Saturday, July 20, 2019

A Day of Blood.

Adolph Stein was a 35year-old Polish immigrant living in Cedar Rapids, Iowa when he met Lizzie Loering, a widow with two little children and $30,000 in assets. After a whirlwind courtship, the two were married in June 1880.

Stein had been prominent in political circles in Cedar Rapids, but earlier that spring he was indicted for illegally selling liquor. He decided to move his new bride to Iowa City and open a saloon there with his wife’s money. Lizzie’s parents, Mr. and Mrs. Hess packed up and moved to Iowa City as well.

Before long, the marriage turned sour. There were several opinions as to what had gone wrong. Lizzie’s mother, who was always present, had never liked Stein and Lizzie, began to share her mother’s opinion. Together they made Stein’s life miserable. The saloon had acquired a bad reputation, and Stein took to drink. Some said that Stein had been determined to marry money and had only married Lizzie for her $30,000. He treated her badly, and when he turned violent, she left him and moved back with her parents. 

Stein was determined to get Lizzie back, and a few weeks after she left, he attempted to abduct her. He was caught trying to force her into a carriage against her will. Lizzie filed for divorce then, and the police ran Stein out of town. Before leaving, Stein said that he would not live without Lizzie.

Lizzie’s divorce became final on November 4, 1881. The following morning, Lizzie’s mother, Mrs. Hess, ran from her house screaming, with blood running from a gash in her throat. Dr. Shroder, who was across the street on another call, saw her come out the door and ran to her aid. He bound the wound with a handkerchief and left her in the care of others while he went into the house. 

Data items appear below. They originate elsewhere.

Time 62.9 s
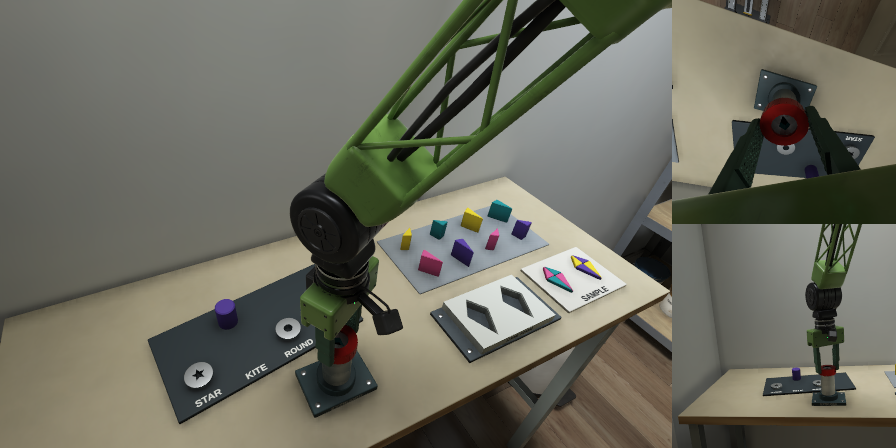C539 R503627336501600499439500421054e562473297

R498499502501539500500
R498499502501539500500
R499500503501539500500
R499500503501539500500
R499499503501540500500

As Dr. Shrader entered the front door, Adolph Stein came into the room from the kitchen door with a revolver in his hand. He raised his arm and said, “It’s all over now.”

Without paying any attention to him, Dr. Shrader rushed past him into the other room where he found Lizzie on the floor dying. She had a terrible gash in her throat and multiple stab wounds in her chest. As the doctor knelt to help her, she took a few short gasps and breathed her last.

From the front room, he heard Stein fall to the floor, and at first, he thought Stein had turned the revolver on himself. He found Stein lying dead on the floor of the front room, but he had no wounds. A postmortem examination determined that he had poisoned himself with belladonna. 

 “The horror of the deed threw a chill over the entire city, and the remembrance of it will not pass away for many years,” said the Chicago Tribune.

“Adolph Stein and Wife,” National Police Gazette, November 20, 1881, 13.
“A Day of Blood,” Chicago Daily Tribune, November 6, 1881.
“News Article,” Chicago Daily Tribune, November 6, 1881.
“A Terribly "Insane" Man Kills His Wife and Chops Up His Mother-in-Law,” Jackson Citizen Patriot, November 5, 1881.
“Triple Murder in Iowa City Last Night,” Rock Island Argus, November 5, 1881.